J. Molina-Garcia
Friday, October 20 - 3:00PM to 4:00PM
Corn Center, Room 150
"What It's Like to Be a Uterus: Reflections on 'Terramancy'" offers critical reflections on an ongoing series of chemical and digital transformation of the South Texas landscape, highlighting the crisis of immigrant detention centers as it has transpired on the figurative landscapes of women and children from Central America. Captured using drones and novelty 360-degree cameras, the project in question, "Border Terror," is made up of a series of silver gelatin experiments using the Chromoskedasic Sabbatier process. Developed in the 1990s, this process chaotically lifts silver halide crystals, imbuing images with a mesmerizing range of metallic grays, reds, and browns (also known as, silverization).
Figures and human bodies in the photographs appear as hollow, virtual subjects, digitally removed or, in instances where drone footage provides the basis for photogrammetric renderings, they appear as 3D puppets and dummies taken out of crowd simulation software. Their ghostly and, at times, animal-like, insect-like appearance makes visible both the unfathomable death at the border and the opacity of data surrounding the accurate number of children lost and removed from caregivers. In those cases where the photographs combine anatomical illustrations of squid and uterine biology, the project aims to reveal the monstrosity of coercive gynecological procedures endured by Brown women at the Southern border and across many other historical periods.

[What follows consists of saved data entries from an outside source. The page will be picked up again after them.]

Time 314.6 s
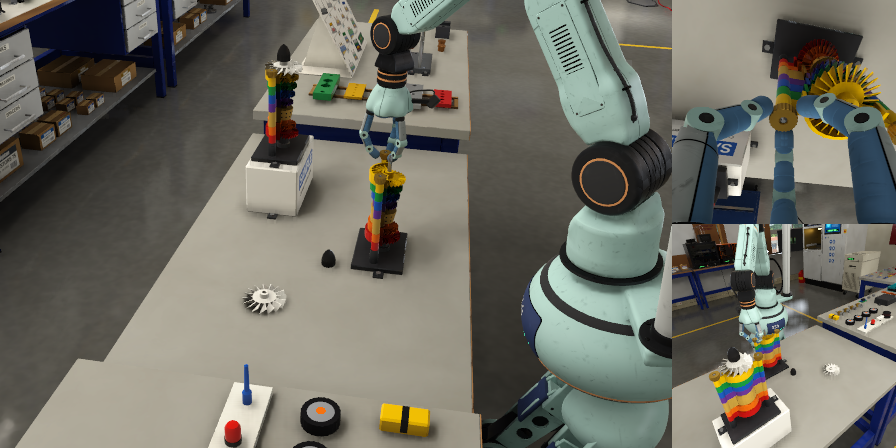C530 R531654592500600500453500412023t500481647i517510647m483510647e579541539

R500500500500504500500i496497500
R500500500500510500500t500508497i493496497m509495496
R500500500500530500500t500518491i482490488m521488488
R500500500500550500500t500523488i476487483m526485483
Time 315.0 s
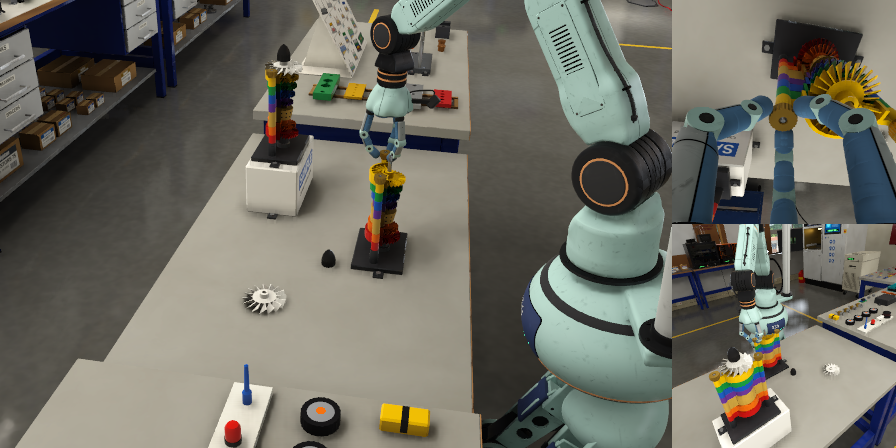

The project is inspired by the resurgence of divine or goddess feminism in contemporary culture, as well as recent scholarship in transgender Marxism and transgender studies. In this respect, the lecture will seek to clarify the concept of "terramancy," a neologism combining the Greek prefix "terra-", signifying a connection to the earth, and the suffix "-mancy" from the ancient Greek word "manteia," which means divination or prophecy.
Coined by the artist in a recently authored graduate seminar titled "Emancipatory Science-Fiction," "terramancy" refers to methods of divination that involve seeking signs, omens, or messages from the earth. It implies using the earth or its topographical features (its "flesh") as a medium for gaining insightful, prophetic knowledge; in other words, this body-of-work highlights the mystical power of the mother or the enchantment of the "Mother Vessel."